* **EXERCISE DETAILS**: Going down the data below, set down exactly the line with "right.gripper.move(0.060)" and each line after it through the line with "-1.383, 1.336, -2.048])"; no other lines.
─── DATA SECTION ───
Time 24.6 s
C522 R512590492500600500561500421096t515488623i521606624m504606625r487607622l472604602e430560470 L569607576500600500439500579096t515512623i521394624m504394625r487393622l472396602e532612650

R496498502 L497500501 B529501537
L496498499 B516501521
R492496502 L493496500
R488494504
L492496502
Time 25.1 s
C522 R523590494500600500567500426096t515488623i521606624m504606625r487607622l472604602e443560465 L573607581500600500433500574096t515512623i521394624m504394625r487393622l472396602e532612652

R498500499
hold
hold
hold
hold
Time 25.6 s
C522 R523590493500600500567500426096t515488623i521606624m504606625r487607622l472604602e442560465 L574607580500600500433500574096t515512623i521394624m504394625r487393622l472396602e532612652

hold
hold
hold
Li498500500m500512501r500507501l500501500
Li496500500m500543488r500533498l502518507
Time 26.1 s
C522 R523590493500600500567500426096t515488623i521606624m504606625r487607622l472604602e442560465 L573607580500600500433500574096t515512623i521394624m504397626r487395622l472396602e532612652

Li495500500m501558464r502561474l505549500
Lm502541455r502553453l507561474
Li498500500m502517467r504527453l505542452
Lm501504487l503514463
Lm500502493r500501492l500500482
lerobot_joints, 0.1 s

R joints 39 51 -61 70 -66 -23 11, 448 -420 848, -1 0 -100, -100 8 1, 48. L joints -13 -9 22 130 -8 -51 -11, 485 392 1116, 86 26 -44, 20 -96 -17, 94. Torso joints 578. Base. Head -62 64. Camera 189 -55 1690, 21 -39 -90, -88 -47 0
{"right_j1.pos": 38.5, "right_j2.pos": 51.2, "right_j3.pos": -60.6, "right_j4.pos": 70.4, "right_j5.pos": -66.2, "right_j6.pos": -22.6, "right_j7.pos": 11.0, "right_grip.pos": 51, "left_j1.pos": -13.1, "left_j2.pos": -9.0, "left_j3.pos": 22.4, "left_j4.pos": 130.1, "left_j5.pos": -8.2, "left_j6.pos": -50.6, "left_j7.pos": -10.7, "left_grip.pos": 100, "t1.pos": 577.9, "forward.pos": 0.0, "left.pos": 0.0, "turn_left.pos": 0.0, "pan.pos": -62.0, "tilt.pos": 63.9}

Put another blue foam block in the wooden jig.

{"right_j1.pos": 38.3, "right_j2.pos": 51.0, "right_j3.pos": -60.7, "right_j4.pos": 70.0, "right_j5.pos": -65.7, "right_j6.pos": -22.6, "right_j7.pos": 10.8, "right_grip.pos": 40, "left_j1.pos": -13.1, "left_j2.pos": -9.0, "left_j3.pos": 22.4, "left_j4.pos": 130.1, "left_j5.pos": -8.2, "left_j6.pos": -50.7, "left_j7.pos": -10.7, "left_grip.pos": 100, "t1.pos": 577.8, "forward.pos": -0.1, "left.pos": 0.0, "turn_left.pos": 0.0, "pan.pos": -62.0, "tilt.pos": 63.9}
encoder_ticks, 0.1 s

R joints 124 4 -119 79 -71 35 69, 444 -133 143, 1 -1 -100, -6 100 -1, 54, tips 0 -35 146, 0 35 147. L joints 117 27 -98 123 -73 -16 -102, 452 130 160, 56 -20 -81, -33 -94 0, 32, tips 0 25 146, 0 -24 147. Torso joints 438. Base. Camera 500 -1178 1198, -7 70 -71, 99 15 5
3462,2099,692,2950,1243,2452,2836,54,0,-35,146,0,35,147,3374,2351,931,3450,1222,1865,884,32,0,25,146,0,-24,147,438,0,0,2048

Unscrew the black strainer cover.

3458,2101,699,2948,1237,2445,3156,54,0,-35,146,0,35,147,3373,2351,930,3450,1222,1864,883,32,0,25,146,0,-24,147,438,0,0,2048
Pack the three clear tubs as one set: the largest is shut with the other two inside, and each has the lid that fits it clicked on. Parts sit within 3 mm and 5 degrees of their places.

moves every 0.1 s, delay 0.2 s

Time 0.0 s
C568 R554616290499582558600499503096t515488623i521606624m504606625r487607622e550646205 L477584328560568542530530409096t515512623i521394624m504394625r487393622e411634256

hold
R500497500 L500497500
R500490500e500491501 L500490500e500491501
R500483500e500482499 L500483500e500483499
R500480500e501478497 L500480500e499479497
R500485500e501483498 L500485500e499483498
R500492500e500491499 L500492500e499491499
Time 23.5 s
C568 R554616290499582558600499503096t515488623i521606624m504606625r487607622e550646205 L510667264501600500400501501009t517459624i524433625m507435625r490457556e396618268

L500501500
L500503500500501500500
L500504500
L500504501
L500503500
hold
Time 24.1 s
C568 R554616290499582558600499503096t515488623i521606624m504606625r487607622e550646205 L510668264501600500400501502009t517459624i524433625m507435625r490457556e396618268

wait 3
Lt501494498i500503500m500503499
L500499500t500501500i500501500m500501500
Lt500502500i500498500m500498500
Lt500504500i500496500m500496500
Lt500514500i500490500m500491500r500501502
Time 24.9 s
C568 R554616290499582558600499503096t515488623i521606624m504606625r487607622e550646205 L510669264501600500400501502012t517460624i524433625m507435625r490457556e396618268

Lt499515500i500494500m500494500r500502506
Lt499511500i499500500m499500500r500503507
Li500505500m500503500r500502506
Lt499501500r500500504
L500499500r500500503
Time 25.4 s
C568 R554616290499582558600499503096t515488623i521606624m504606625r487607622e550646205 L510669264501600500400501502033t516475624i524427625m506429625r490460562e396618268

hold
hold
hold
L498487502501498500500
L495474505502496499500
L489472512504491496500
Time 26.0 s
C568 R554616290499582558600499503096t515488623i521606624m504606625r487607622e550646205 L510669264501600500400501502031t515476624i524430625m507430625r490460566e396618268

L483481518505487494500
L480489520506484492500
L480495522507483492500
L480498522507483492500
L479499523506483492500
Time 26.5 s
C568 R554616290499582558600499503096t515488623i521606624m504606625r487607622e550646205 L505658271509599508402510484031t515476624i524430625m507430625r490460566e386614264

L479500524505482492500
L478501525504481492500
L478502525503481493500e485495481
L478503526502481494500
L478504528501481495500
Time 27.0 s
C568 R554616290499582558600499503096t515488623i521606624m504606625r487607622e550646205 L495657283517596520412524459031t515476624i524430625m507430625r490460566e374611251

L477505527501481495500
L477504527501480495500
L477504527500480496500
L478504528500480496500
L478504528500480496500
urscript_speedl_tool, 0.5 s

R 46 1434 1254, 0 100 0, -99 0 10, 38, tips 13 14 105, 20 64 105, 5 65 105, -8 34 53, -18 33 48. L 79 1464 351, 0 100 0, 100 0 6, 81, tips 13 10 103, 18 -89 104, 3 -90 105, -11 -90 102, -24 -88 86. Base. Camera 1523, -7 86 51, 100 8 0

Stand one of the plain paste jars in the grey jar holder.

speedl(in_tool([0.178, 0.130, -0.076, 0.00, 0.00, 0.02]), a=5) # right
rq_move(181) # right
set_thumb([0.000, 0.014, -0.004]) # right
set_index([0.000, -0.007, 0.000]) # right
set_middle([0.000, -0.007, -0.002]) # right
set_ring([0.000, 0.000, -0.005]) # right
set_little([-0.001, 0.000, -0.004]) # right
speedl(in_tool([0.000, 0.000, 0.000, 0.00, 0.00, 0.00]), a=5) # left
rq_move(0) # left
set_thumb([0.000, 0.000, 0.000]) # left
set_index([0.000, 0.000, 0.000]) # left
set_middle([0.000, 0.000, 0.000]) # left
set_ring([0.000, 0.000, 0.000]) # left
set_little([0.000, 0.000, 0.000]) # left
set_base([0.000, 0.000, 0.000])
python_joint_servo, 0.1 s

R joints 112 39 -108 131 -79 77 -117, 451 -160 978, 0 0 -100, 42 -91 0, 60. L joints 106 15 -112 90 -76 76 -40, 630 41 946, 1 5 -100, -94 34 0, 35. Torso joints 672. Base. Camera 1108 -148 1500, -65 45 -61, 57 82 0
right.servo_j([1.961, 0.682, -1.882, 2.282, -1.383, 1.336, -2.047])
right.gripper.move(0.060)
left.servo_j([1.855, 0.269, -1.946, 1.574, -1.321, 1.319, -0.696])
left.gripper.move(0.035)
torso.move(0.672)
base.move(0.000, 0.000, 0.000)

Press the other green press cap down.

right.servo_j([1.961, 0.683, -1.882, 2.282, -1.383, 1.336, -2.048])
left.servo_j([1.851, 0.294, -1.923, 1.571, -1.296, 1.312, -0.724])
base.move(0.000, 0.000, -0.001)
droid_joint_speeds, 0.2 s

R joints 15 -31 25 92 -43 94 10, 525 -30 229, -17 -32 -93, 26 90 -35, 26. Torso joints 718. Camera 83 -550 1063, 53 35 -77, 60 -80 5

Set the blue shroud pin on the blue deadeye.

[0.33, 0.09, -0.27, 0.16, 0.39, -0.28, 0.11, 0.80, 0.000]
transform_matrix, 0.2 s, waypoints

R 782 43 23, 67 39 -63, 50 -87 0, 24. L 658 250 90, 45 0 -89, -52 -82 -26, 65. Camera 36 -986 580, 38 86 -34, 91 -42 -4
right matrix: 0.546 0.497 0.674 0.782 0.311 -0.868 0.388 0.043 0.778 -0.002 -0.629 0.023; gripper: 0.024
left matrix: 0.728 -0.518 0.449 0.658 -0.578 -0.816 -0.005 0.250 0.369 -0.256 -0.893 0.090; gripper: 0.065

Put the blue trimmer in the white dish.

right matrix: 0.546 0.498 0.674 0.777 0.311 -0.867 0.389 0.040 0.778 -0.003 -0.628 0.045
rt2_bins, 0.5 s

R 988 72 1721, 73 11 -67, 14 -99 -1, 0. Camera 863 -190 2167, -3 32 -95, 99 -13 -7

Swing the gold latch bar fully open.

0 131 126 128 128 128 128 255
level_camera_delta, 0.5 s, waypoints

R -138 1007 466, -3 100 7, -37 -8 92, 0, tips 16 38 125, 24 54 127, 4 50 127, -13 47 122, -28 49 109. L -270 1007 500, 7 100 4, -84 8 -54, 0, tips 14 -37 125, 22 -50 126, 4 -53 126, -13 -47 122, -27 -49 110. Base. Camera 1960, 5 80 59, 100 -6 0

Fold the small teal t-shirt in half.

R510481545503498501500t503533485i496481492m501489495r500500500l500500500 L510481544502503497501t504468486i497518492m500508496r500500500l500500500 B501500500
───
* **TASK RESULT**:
right.gripper.move(0.060)
left.servo_j([1.855, 0.269, -1.946, 1.574, -1.321, 1.319, -0.696])
left.gripper.move(0.035)
torso.move(0.672)
base.move(0.000, 0.000, 0.000)

Press the other green press cap down.

right.servo_j([1.961, 0.683, -1.882, 2.282, -1.383, 1.336, -2.048])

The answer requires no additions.